My desire to ‘make a difference’ was what attracted them. They told me that I would be protecting the country, helping to save lives, that sort of thing, but although the secrecy element is huge, there is very little glamour or financial reward.

Some time later I received a home visit. My parents were in Cannes at the time. It was just as well too, as the personal questions I was exposed to for the next hour or so would have turned my poor parent’s hair white overnight! I was interrogated about every personal relationship I’d ever had! No stone was left unturned.

Initially, that feeling of being cut off from the real world was all consuming. When I left Random House and my first posting came through, I walked from home to my new office and started as an Intelligence Analyst. In due course I would go on to become an MI5 officer co-ordinating various counter terrorist operations. It was imperative that the team worked as a cohesive unit. I increasingly only socialised with other officers and developed several close friendships as it had become virtually impossible to have a life in my old world. We all talked the same ‘in house’ language and if anyone overheard snatches of our conversations they would have been hard pressed to work out what was being discussed.

Most of the operations we tackled were very fast-paced and officers are required to work around the clock on those occasions; if things go well and a terrorist threat is nipped in the bud, you might crash into bed, absolutely bushed and get up later to find hardly a mention of it on the news or in the papers. You’re so proud of your efforts and the damage to property and loss of life that was prevented, yet nobody knows about it and you certainly can’t share your contributions with anyone. Those were the times when I felt most isolated.

We didn’t always get it right; if you missed something, the tiniest scrap of information that just might have avoided a bomb going off, people dying, that’s when you feel frustrated, angry and above all guilty.

In 2005 we were inundated with new recruits, training and new initiatives; the terrorist threat on the streets of the UK had been ramped up; the government’s reply was to pile more and more work onto us. We were stretched to breaking point.

I had been assigned to a team investigating the threat of a terrorist attack in ’04; two of the suicide bombers who carried out the July London bombings had appeared on the fringes of that operation. We had surveillance photos of them but we had not identified them or followed up in any detail as they appeared to be petty criminals, not involved in attack planning. There was no reason to believe that they would do what they did. We finished up the ’04 investigation with arrests of the main protagonists and switched our attention to another item on our ever growing list.
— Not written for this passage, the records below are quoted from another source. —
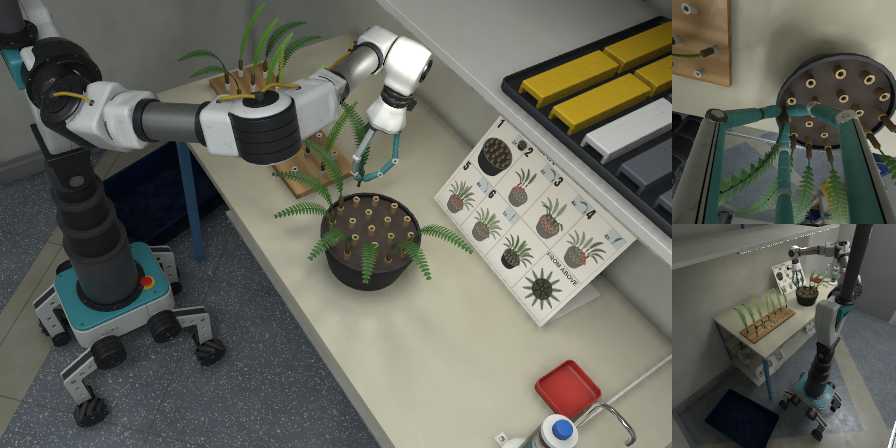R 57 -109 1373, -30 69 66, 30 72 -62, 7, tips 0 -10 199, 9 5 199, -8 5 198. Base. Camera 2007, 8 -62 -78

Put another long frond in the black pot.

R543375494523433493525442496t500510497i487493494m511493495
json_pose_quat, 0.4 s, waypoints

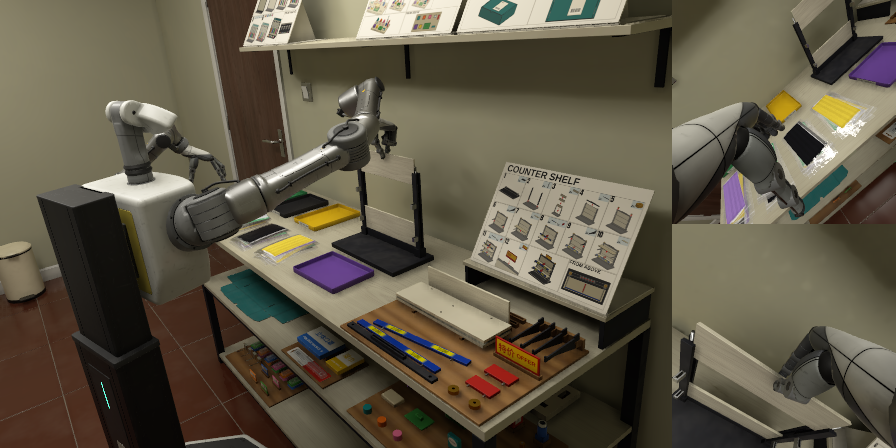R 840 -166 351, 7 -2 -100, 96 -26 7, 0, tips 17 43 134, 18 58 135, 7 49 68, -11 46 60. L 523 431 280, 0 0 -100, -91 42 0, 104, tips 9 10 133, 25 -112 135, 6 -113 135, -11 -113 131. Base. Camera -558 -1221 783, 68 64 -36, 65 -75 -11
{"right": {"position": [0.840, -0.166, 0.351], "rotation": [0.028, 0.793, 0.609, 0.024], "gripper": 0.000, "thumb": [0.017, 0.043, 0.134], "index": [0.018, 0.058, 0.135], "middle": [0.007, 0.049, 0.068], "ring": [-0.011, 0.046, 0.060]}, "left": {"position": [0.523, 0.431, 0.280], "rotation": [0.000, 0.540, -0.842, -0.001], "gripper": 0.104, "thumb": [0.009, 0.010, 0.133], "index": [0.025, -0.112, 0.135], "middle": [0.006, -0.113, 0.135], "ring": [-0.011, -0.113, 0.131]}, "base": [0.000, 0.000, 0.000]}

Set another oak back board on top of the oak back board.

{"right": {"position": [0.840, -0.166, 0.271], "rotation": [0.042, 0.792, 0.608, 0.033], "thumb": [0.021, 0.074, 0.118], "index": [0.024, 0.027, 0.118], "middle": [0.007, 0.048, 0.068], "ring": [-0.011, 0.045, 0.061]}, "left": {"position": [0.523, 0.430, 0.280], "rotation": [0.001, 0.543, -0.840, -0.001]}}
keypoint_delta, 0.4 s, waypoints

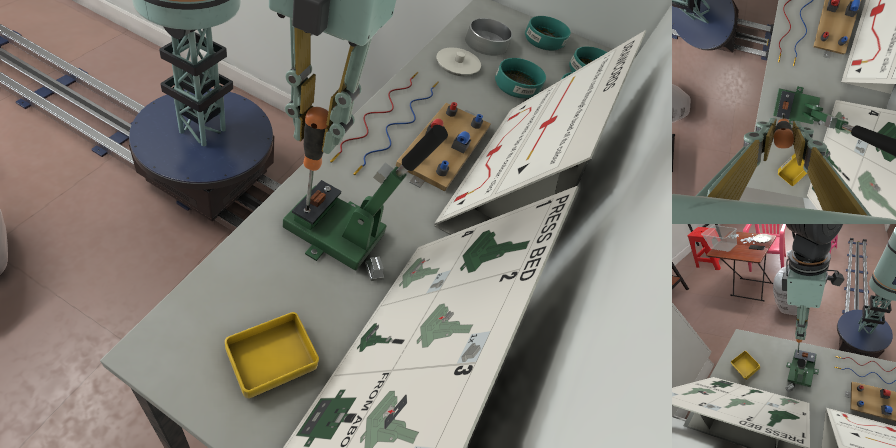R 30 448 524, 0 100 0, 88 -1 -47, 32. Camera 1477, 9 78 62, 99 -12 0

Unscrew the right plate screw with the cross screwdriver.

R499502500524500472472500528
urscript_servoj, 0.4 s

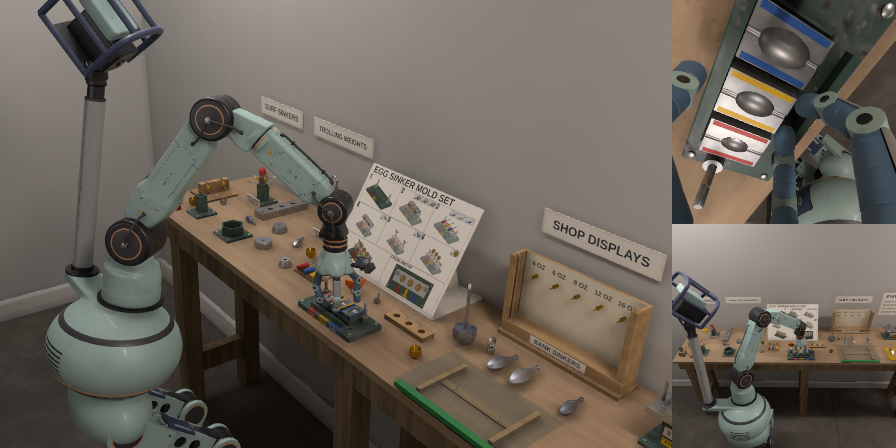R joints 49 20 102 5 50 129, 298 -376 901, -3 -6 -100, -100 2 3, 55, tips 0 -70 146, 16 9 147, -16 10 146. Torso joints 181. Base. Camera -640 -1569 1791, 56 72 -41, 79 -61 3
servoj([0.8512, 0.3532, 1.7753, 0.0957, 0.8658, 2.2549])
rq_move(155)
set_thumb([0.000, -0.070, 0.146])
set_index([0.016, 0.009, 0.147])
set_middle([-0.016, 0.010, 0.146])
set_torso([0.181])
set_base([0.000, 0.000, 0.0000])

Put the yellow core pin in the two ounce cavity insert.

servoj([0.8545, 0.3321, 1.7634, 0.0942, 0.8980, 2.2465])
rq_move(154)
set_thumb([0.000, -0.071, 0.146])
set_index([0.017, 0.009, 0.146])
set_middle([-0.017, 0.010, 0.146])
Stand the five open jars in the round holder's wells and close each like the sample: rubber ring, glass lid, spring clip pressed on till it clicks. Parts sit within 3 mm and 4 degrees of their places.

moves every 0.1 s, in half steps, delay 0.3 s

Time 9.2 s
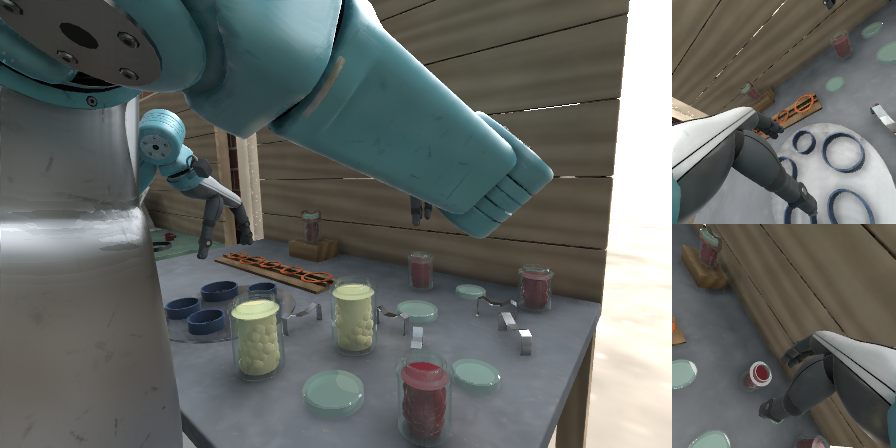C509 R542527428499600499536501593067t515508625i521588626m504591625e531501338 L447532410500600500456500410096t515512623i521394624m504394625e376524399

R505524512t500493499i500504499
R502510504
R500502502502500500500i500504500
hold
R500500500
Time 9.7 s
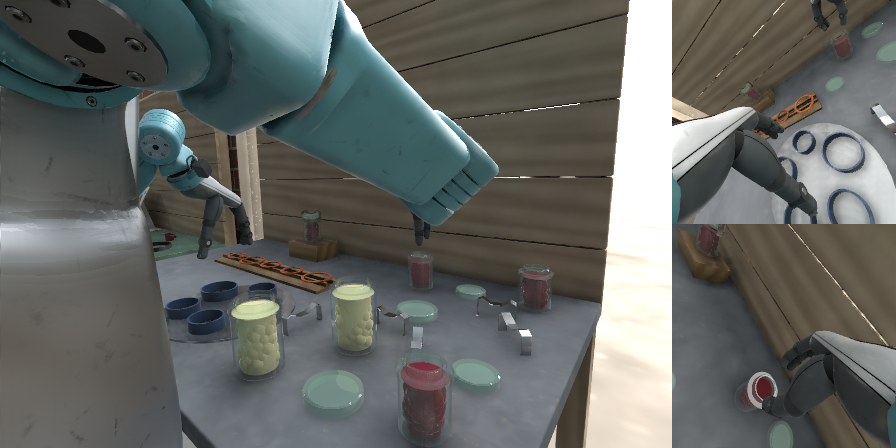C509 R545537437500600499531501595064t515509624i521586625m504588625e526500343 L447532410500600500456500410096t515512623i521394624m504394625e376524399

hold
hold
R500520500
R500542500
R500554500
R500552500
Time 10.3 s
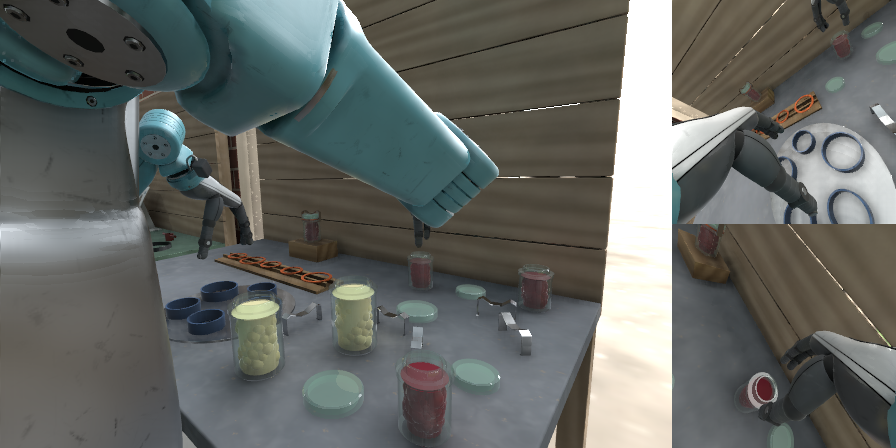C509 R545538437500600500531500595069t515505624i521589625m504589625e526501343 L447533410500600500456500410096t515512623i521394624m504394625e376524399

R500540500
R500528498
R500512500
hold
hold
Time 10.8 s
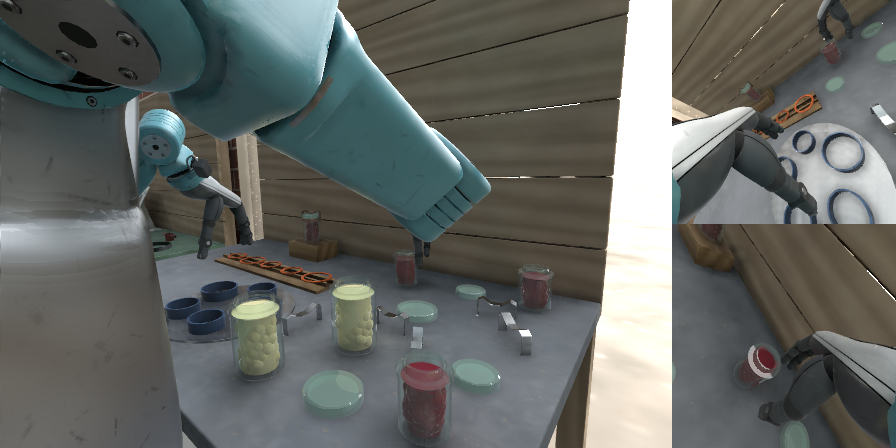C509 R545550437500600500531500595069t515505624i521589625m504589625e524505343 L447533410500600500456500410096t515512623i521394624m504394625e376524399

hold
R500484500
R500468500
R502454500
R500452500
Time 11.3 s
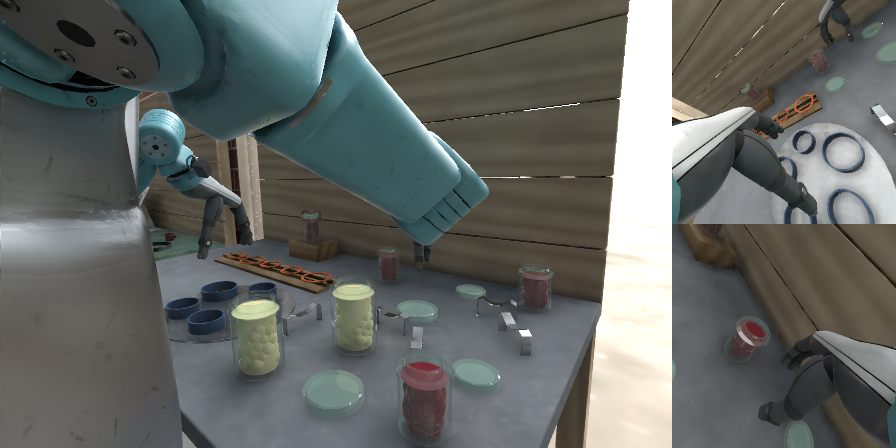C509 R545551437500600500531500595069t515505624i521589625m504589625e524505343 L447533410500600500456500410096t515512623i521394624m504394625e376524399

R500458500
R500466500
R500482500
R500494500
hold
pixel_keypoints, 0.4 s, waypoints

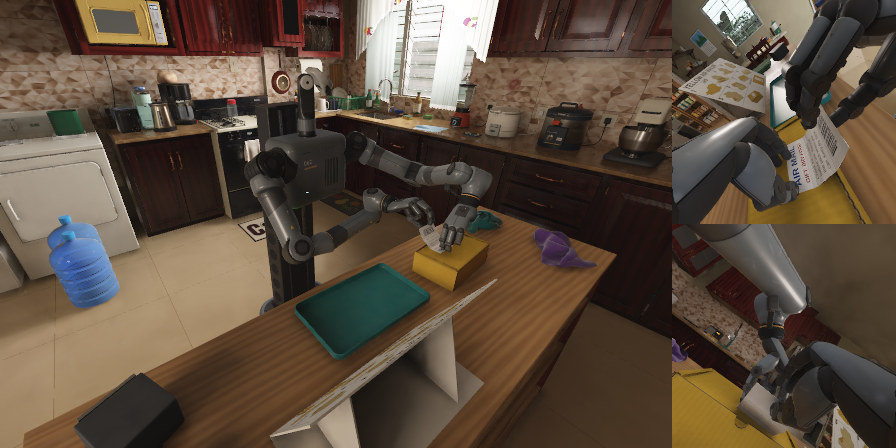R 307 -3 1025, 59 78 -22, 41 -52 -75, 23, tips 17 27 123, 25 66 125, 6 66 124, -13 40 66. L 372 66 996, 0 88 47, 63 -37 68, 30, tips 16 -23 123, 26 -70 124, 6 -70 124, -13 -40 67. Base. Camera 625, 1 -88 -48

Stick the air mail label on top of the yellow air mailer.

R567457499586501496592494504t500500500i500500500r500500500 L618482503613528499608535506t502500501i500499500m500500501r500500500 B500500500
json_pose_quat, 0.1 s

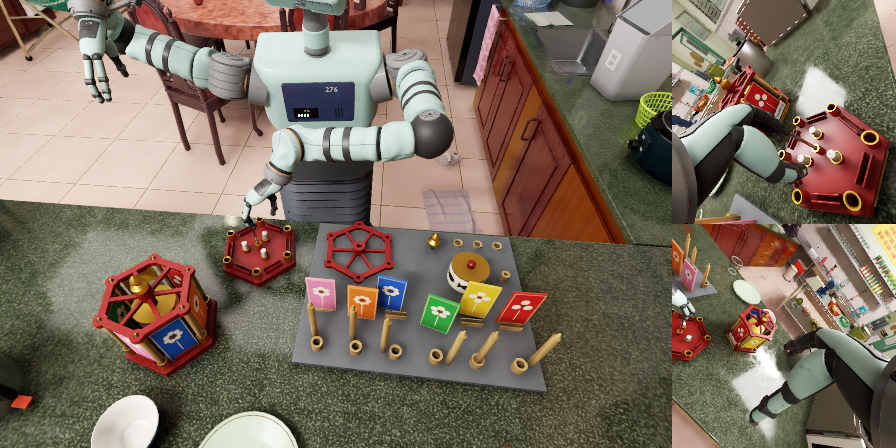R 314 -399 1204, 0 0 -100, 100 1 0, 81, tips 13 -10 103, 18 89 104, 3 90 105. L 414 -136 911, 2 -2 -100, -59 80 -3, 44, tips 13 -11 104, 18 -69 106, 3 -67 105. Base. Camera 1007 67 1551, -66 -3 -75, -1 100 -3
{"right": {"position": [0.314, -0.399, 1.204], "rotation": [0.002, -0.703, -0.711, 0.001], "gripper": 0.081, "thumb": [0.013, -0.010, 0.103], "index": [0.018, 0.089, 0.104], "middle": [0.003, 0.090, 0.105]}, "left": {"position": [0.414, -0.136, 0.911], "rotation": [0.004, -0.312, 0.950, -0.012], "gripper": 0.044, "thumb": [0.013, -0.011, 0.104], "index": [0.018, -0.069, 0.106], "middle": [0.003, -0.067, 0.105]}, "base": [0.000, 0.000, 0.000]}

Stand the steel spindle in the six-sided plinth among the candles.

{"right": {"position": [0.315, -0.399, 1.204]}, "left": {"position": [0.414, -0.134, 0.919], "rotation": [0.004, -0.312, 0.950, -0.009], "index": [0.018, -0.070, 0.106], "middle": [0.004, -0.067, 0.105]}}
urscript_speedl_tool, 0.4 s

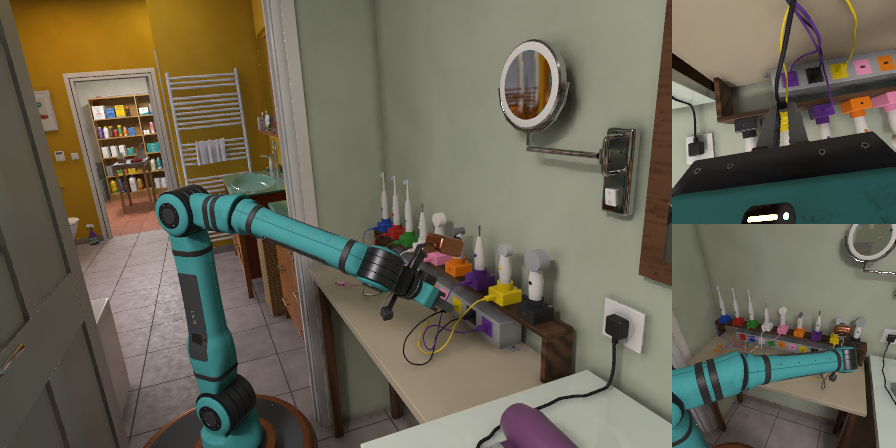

Hindsight is a great thing; every day I wonder what my life would have been like if we’d put those two bit part players under the microscope. Over Christmas at the end of that year I went to several parties with friends and colleagues from the service. I had a little too much to drink and slipped on an icy pavement as we left about the seventh bar; one of my friends helped me get to the closest Emergency Department where I was seen by a young doctor.

He judged my ankle was badly sprained and that I would be suffering from a hangover in the morning. As he held my ankle gently and looked into my eyes I felt something I’d never felt before.”

“Cold hands?” Colin asked mischievously.

Athena glared at him and continued.

“Despite the problems that my job would pose and the unsocial hours that he undoubtedly worked, I was dead set on seeing him again. We started dating in the New Year and by the end of June we were engaged. I can’t reveal his name for obvious security reasons but I loved him dearly.